13 In Cardile v LED Builders Pty Ltd (1999) HCA 18 (6 May 1999) Gaudron, McHugh, Gummow and Callinan JJ in a joint judgment in the High Court of Australia emphasised the distinction between Mareva orders and injunctive relief traditionally granted in courts of equity. Their Honours said: "In these various ways, the courts developed doctrines and remedies, outside the injunction as understood in courts of equity, to protect the integrity of its processes once set in motion. The Mareva order for the preservation of assets should be seen as a further development. ….There is no harm in the use of the term Mareva to identify that development, provided the source of the remedy is kept in view when considering the form of the remedy in each particular case. An anterial question will be whether there is another interlocutory remedy amongst those considered above which will be suitable to meet the case in hand but less extensive in scope." (at para 40). Their Honours emphasised that the doctrinal basis of a Mareva order is the inherent power of a court to prevent the abuse or frustration of a court's process, and to ensure the effective exercise of the jurisdiction of the court. (see esp. discussion at para.41).
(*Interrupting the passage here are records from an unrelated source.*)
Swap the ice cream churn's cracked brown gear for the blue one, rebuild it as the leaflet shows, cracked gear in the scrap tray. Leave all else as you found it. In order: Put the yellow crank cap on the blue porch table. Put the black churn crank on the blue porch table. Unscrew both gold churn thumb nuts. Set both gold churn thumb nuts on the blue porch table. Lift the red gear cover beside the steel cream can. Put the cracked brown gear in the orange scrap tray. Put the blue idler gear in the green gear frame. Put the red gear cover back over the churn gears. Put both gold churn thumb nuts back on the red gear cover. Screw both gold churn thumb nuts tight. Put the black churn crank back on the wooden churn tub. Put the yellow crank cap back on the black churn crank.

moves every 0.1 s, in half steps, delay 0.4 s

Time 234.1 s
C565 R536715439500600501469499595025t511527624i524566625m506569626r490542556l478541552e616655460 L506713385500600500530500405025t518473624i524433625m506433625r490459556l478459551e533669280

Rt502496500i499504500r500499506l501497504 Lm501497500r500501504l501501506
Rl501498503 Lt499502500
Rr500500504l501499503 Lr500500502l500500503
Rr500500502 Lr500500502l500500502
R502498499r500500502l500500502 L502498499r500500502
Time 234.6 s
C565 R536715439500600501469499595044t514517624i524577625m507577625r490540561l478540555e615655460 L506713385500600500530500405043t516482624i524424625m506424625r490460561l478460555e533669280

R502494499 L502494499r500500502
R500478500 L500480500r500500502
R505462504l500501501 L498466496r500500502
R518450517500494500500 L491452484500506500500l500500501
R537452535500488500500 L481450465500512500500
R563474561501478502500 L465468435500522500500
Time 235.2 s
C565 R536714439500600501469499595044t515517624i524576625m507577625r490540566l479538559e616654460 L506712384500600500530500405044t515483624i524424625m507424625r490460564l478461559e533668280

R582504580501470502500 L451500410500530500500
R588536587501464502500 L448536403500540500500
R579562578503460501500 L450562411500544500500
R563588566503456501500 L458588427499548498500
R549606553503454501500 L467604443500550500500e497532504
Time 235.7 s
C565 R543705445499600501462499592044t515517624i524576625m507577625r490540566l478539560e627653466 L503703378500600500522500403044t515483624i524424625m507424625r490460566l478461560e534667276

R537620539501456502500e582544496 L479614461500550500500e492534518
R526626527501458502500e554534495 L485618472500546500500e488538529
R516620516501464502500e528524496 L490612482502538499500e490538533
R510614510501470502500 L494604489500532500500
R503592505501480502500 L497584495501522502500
14 In a separate judgment delivered in the same proceedings Kirby J discussed the general jurisdictional power of a court to protect its processes. His Honour said:
110. Powers of courts : There is a further consideration which extends even more widely the powers of the Federal Court to make orders "appropriate" in relation to matters before it. This is the general principle that statutory provisions, conferring jurisdiction or power on a court, are not construed as subject to any limitation which is not strictly required by their language and purpose ( Knight v F P Special Assets Ltd (1992) 174 CLR 178 at 191, 205; cf Patrick Stevedores Operations No 2 Pty Ltd v Maritime Union of Australia [No 3] (1998) 72 ALJR 873 at 900 per Gaudron J; 153 ALR 643 at 678-679). Where a court is endowed with a particular jurisdiction, it enjoys the powers necessary to enable it to act effectively within that jurisdiction. Its powers are not ordinarily construed as restricted to defined and closed categories ( Jackson v Sterling Industries Ltd (1987) 162 CLR 612 at 639 per Gaudron J). This is because of the infinite variety of circumstances which may come before a court and require "appropriate" orders ( Mercedes Benz AG v Leiduck [1996] AC 284 at 308 per Lord Nicholls of Birkenhead (diss)). This well established general principle provides a warning against attempts by judges to state closed categories derived from the history of Chancery courts or from recent court decisions in their jurisdiction. To do this would amount to an impermissible gloss on the broad language by which the Parliament of Australia has conferred the power. It would, moreover, shackle the implications which follow from the very nature of the body receiving that power.